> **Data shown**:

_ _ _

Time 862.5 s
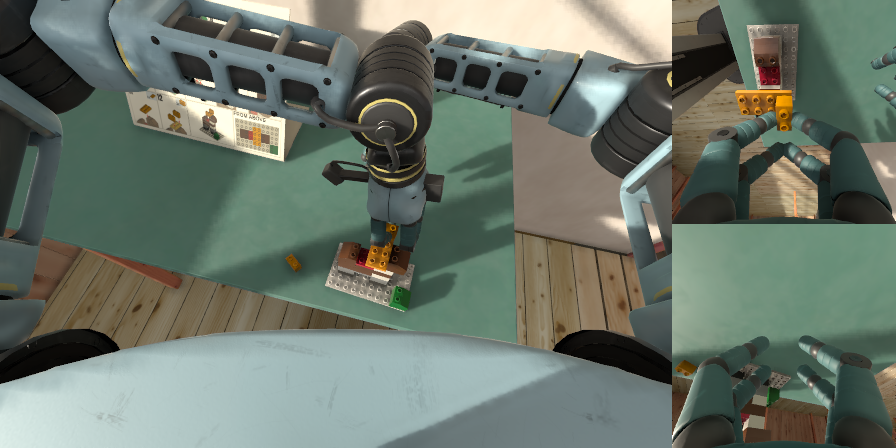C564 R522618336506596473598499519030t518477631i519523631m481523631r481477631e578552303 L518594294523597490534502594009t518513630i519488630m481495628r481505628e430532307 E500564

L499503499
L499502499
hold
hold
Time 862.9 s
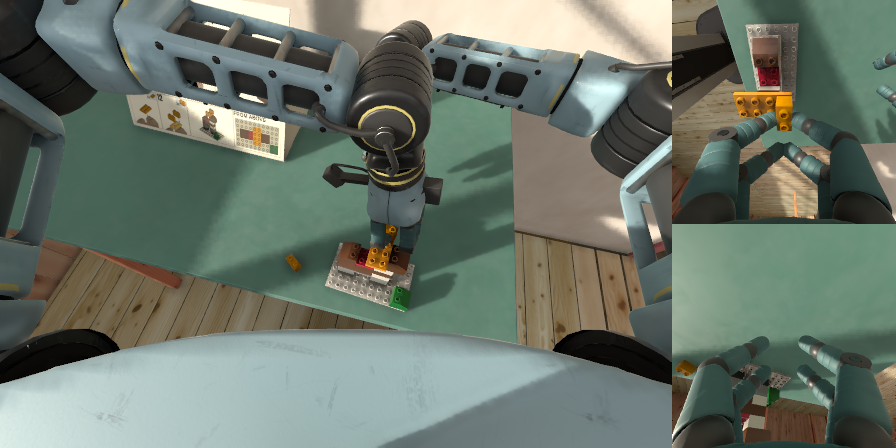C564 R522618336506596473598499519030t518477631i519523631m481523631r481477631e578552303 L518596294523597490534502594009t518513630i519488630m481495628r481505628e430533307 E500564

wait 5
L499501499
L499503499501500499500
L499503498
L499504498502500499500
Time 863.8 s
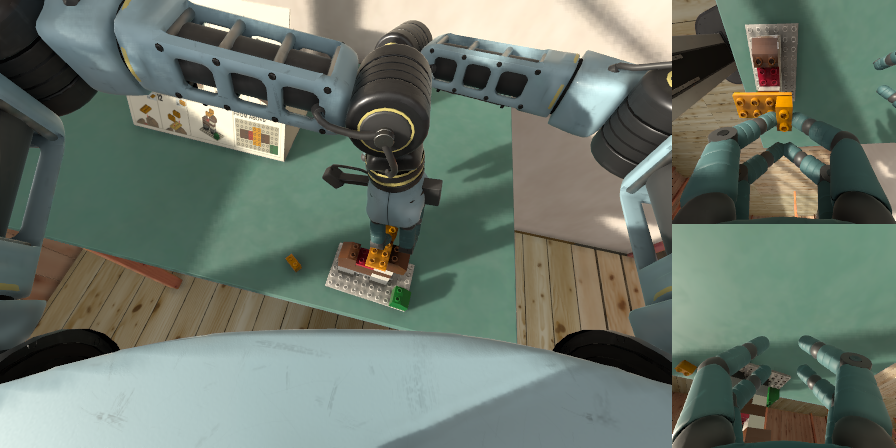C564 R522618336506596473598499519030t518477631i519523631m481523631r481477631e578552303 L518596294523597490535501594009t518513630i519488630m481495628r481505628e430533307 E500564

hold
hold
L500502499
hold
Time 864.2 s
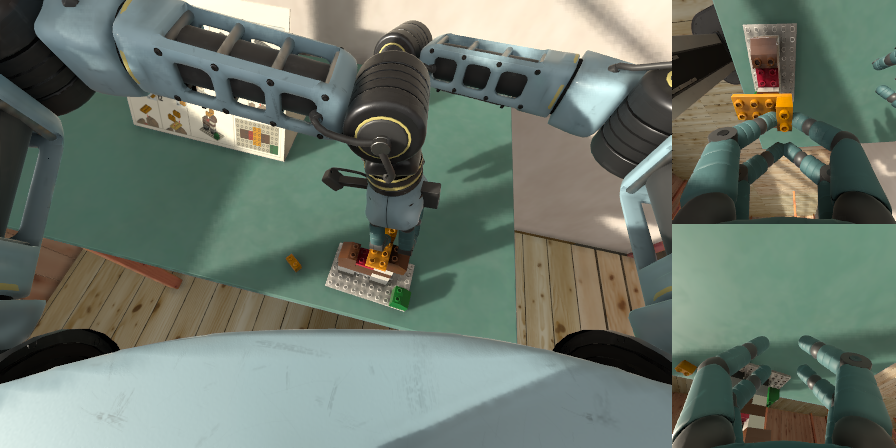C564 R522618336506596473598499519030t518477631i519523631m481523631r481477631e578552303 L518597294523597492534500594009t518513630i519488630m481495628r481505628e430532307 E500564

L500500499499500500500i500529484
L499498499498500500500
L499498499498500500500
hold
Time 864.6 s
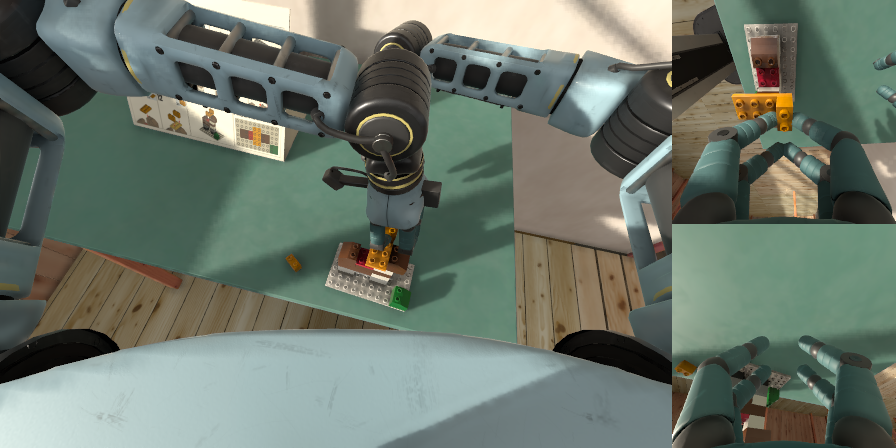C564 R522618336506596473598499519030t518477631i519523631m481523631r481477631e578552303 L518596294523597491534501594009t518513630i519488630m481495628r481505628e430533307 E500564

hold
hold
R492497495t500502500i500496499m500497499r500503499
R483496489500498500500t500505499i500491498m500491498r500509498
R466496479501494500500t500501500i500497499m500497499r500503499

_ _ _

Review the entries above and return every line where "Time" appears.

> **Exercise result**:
Time 862.5 s
Time 862.9 s
Time 863.8 s
Time 864.2 s
Time 864.6 s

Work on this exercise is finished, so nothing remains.